Abstract
Multi-modal medical imaging provides complementary anatomical and
functional information essential for accurate diagnosis and treatment
planning. However, conventional fusion techniques often fail to retain
fine-grained structural and functional details, leading to suboptimal
diagnostic quality. Integrating diverse modalities such as MRI, CT, and
PET requires an approach capable of capturing complex inter-modal
relationships while preserving both spatial structures and functional
intensities.

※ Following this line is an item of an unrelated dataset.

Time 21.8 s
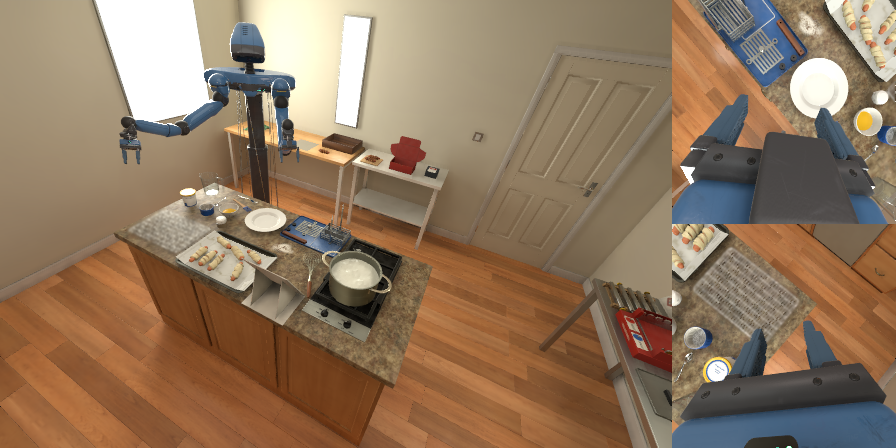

Existing convolution-based methods are limited in
modeling long-range dependencies, resulting in loss of critical clinical
information. This study proposed a transformer-based cross-attention
network for multi-modal medical image fusion. Initially, input images
underwent preprocessing including normalization, resizing, and noise
reduction. Feature representations were extracted via parallel encoder
streams for each modality. A cross-attention mechanism then enabled
the network to learn modality-specific relationships, highlighting
complementary regions while suppressing redundant information.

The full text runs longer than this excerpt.